Ask climate scientists how fast the world's oceans are creeping upward, and many will say 3.2 millimeters per year—a figure enshrined in the last Intergovernmental Panel on Climate Change report, from 2014. But the number, based on satellite measurements taken since the early 1990s, is a long-term average. In fact, the global rate varied so much over that period that it was hard to say whether it was holding steady or accelerating.

It was accelerating, big time. Faster melting of Greenland's ice has pushed the rate to 4.8 millimeters per year, according to a 10-year average compiled for Science by Benjamin Hamlington, an ocean scientist at NASA's Jet Propulsion Laboratory (JPL) and head of the agency's sea level change team. “The [Greenland] mass loss has clearly kicked into higher gear,” agrees Felix Landerer, a JPL sea level scientist. With the help of new data, new models of vertical land motion, and—this month—a new radar satellite, oceanographers are sharpening their picture of how fast, and where, the seas are gobbling up the land.

Hamlington and colleagues first reported signs of the speedup in 2018 in the Proceedings of the National Academy of Sciences. Since then, they and others have become more confident about the trends. In a 2019 study in Nature Climate Change, a group led by Sönke Dangendorf, a physical oceanographer at Old Dominion University, used tide gauge readings that predate satellite records to show seas have risen 20 centimeters since 1900. The team's data show that, after a period of global dam building in the 1950s that held back surface water and slowed sea level rise, it began to accelerate in the late 1960s—not the late 1980s, as many climate scientists assumed, Dangendorf says. “That was surprising,” because the main drivers of sea level rise—the thermal expansion of ocean water from global warming, together with melting glaciers and ice sheets—were thought to have kicked in later.

 

 

Read more:


Seas are rising faster than ever

Paul Voosen

Science  20 Nov 2020:

Vol. 370, Issue 6519, pp. 901

 

 

We need to drive solar powered cars.

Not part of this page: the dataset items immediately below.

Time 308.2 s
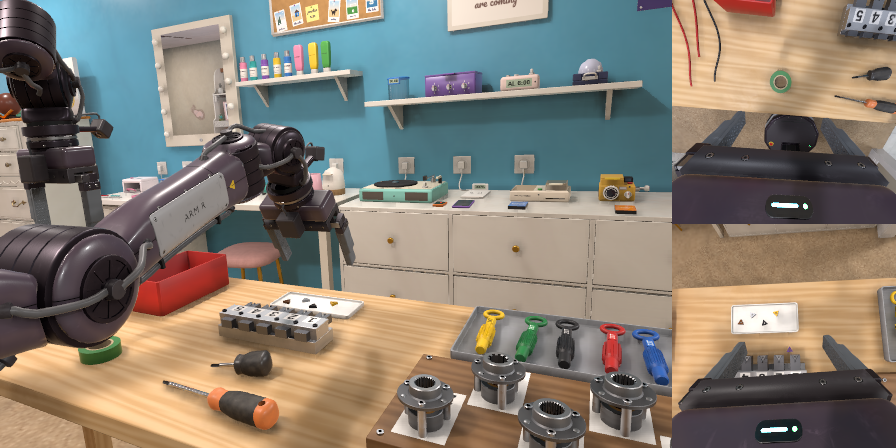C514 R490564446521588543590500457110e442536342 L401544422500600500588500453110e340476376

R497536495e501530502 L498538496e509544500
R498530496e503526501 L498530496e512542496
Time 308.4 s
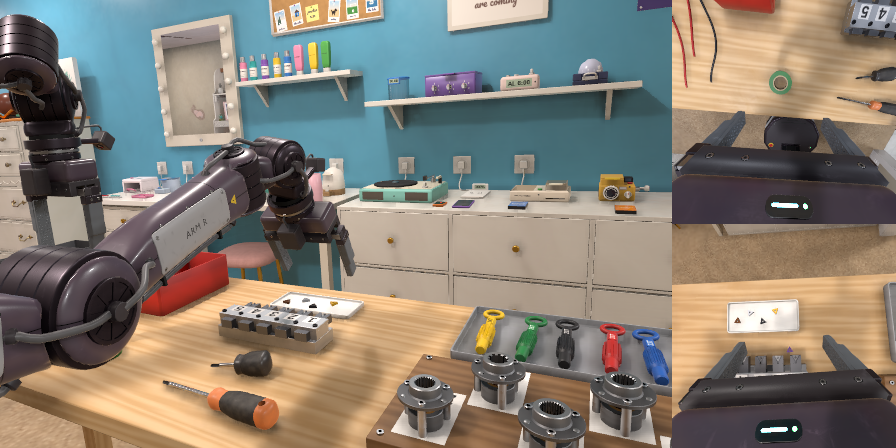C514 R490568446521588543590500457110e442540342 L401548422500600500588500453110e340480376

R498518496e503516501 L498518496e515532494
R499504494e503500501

Read from top.

still on track to kill the comfort settings of this planet...

 

Carbon dioxide levels in the atmosphere hit a new record in 2019 and have continued climbing this year, despite lockdowns and other measures to curb the pandemic, the World Meteorological Organization (WMO) said on Monday, citing preliminary data.

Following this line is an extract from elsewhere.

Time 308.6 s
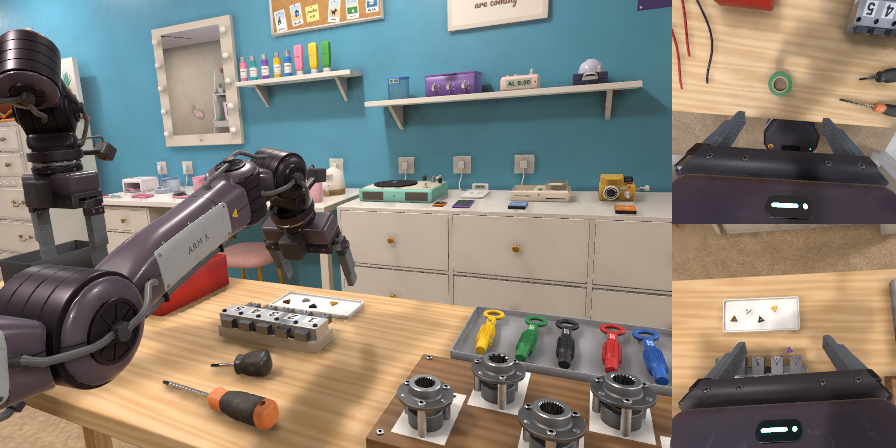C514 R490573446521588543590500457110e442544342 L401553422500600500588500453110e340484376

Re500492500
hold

Levels of carbon dioxide, a product of burning fossil fuels that contribute to global warming, peaked at 410.5 parts per million in 2019, according to the WMO. The annual increase is larger than the previous year and surpasses the average over the last decade.

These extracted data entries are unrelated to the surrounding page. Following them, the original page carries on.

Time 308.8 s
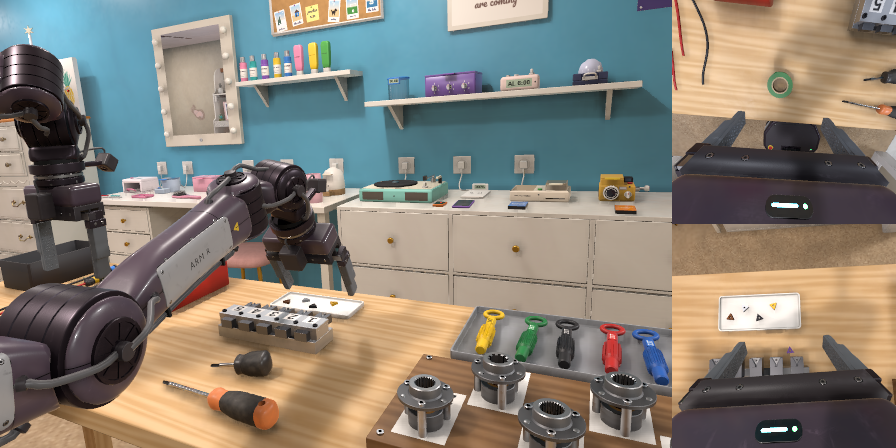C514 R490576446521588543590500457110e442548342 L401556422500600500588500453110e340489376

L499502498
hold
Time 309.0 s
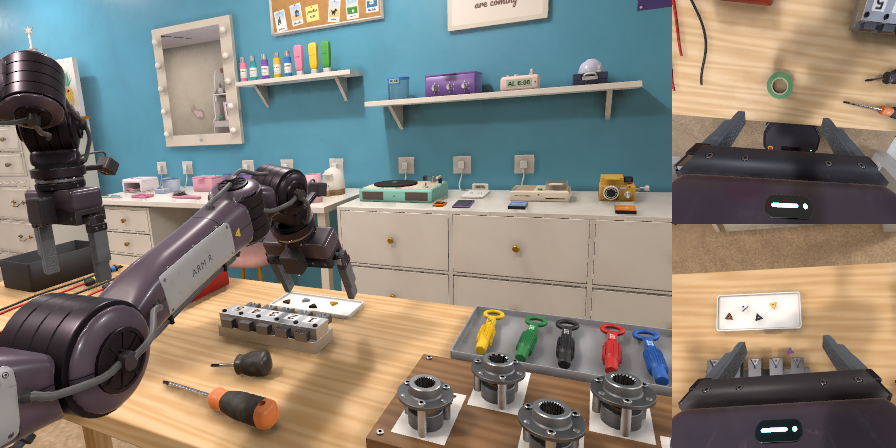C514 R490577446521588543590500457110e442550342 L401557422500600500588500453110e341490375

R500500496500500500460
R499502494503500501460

"Such a rate of increase has never been seen in the history of our records," WMO Secretary-General Professor Petteri Taalas said, referring to increases since 2015 and urging for a "sustained flattening of the (emissions) curve."

Lockdown drops just a 'blip'

The Geneva-based UN agency noted that shutdowns, border closures, flight groundings and other restrictions had cut emissions of many pollutants and greenhouse gases like carbon dioxide.

As pandemic measures peaked earlier this year, daily CO2 output dropped 17% below last year's mean level, preliminary results of the WMO's main annual Greenhouse Gas Bulletin found.

But the WMO warned against complacency and said the global plunge in industrial activities due to the pandemic had not restricted record concentrations of the greenhouse gases that are trapping heat in the atmosphere, increasing temperatures, triggering sea levels to rise and prompting extreme weather.

"The lockdown-related fall in emissions is just a tiny blip on the long-term graph," WMO chief Petteri Taalas said.

The annual impact was expected to be a drop of between 4.2% and 7.5%. But according to the WMO, this will not cause concentrations of CO2 in the atmosphere to decrease and warned the impact on concentrations was "no bigger than the normal year to year fluctuations."

Worldwide data is not yet available for 2020 but the trend of surging concentrations appears to be intact, the group said, citing initial readings from its Tasmania and Hawaii stations.